Rocking the boat is seldom popular, especially when some perceive the project’s purpose as being something other than making life better for lawyers. This is well illustrated by the ABA Center for Innovation’s decision not publish an Op-Ed advocating reducing regulatory limitations on innovations intended to benefit consumers due to “political challenges” within the ABA.

The fact that ABA presidents are limited to a single one-year term was another handicap. I understand the desire to bring in new blood and fresh ideas, but the lack of continuity makes long-range initiatives difficult. When a president leaves his pet projects slide off the priority list.

Closing the Book on eLawyering

Did the eLawyering Task Force achieve what I and others hoped it would achieve? No.

Did the project achieve everything it could achieve working within the ABA structure? Probably.

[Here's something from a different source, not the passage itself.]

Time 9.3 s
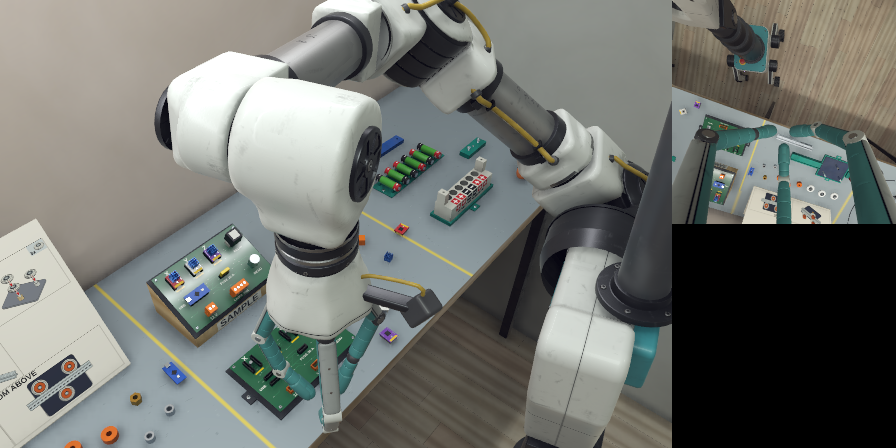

I think the eLawyering project’s biggest benefit was just putting the ideas of eLawyering into play. Seeds were planted. The ground was too dry for them to fully blossom then, but attitudes and receptiveness evolve over time. Would Jack Duncan’s book be provoking so much discussion if not for the Task Force’s groundbreaking work? Would people like Erin Levine be leading the way to providing cost-effective services to middle class Americans?

Learning from the Past, Moving Forward

While the ABA eLawyering project’s contributions should not be underestimated, adapting to AI will require different approaches, bearing in mind the limits of institution-led change. Grappling with the AI and the new world AI will bring about is the biggest challenge the organized bar will face over the next decade. Let’s get it right.